Today the JPY is absent form the economic calendar, as today’s early morning speech by Bank of Japan Governor Shirakawa was unnoticed, at the beginning of the European and American trading day. In his speech the Governor emphasized both upside risks to prices and downside risks to Japan’s economy. Thus look for another day of Oil prices and Stock market fluctuation to dictate the JPY’s expected success.

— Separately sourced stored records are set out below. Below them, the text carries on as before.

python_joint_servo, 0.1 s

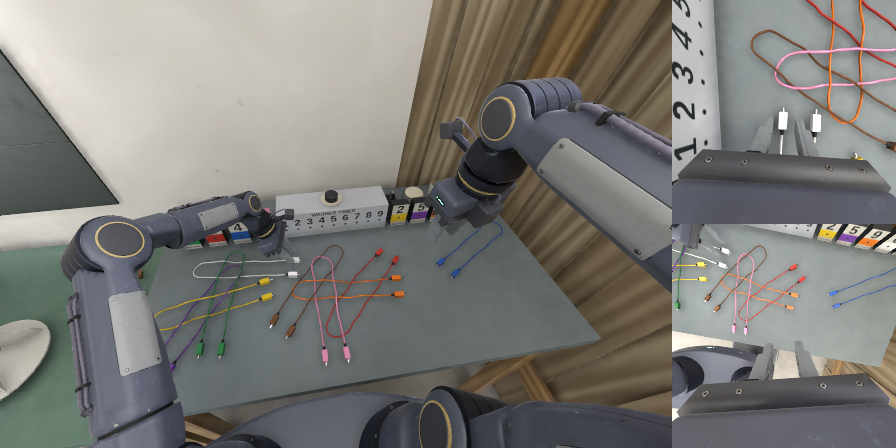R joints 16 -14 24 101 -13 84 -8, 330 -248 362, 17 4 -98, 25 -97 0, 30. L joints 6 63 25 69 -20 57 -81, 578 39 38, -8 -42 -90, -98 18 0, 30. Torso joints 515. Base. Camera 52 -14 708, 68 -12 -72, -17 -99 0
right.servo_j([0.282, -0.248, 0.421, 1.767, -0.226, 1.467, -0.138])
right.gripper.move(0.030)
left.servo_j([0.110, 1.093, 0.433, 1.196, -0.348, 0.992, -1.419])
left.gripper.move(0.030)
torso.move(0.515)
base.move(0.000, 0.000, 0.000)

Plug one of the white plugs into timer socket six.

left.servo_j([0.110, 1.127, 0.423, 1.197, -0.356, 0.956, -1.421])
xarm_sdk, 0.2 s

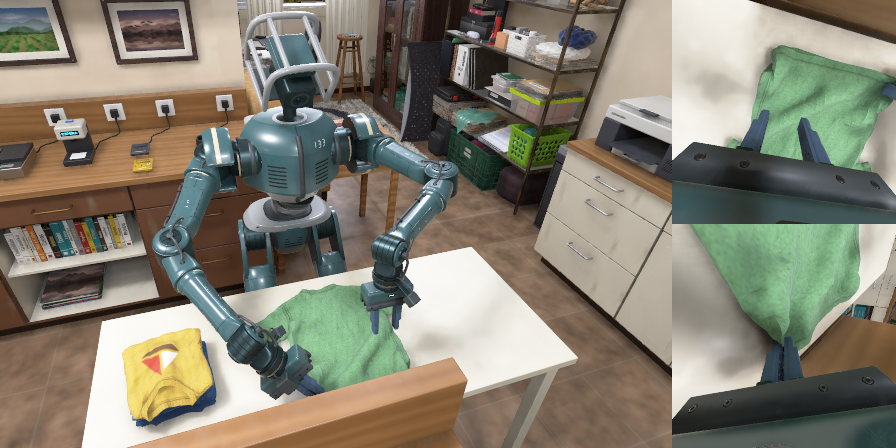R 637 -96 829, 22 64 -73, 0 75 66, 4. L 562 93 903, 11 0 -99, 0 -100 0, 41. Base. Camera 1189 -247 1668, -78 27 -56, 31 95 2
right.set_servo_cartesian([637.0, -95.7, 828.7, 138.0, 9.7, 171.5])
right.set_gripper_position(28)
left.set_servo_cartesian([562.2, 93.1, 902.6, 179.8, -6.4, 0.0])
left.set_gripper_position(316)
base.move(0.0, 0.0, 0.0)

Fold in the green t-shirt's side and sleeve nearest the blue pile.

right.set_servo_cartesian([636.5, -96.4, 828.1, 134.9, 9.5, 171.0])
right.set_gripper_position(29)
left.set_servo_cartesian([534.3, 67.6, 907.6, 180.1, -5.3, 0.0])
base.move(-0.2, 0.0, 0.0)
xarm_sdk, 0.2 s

Crude oil dropped from 134.28 to 129.45, including a more than a month low of 128.98, during yesterday’s trading session. It seems the main reason for this drop was the Natural Gas Storage index. When the index was released yesterday, with a 12B rise since last month, oil prices dropped, even further than many traders expected. However today reports are emerging that Nigerian Oil production levels are diminishing. This disruption occurred as problems in the Nigerian pipelines are discovered. As well many analysts maintain that inventories are extremely low thus the market is vulnerable to supply shocks. Accordingly traders should follow developments from around the world regarding supply concerns before they place their transactions.

Technical News

The 4 hour chart shows the pair does not have a distinct direction, since the chart appears to be quite horizontal. However, the beginning of a bearish move can be detected on the daily chart, and the Slow Stochastic shows that the bearish momentum still has more room. Going short with tight stops appears to be preferable.
There is a very distinct bearish channel forming on the 4 hour chart. In addition a fresh bearish cross on the daily chart’s Slow Stochastic suggests that the bearish correction may continue further. Going short might be a good strategy today.
Since the bearish cross on the 4 hour chart’s Slow Stochastic took place, the pair has been showing only bearish signals. The RSI on the hourlies is floating near the 50 line, suggesting the move has more steam in it. Going short may be the right choice today.
The typical range trading on the daily chart continues. Both the Daily RSI and the Slow Stochastic are floating in neutral territory. As well on the hourlies the indicators are providing mixed signals with now specific direction. Good strategy might be to wait for a clearer sign before entering the market on this pair.

The Wild Card

Crude Oil
The pair is in the midst of a very strong bearish correction move, and seems to have more steam in it. All oscillators on the daily chart are providing bearish signals. This is a great opportunity for forex traders to join a very promising bearish correction.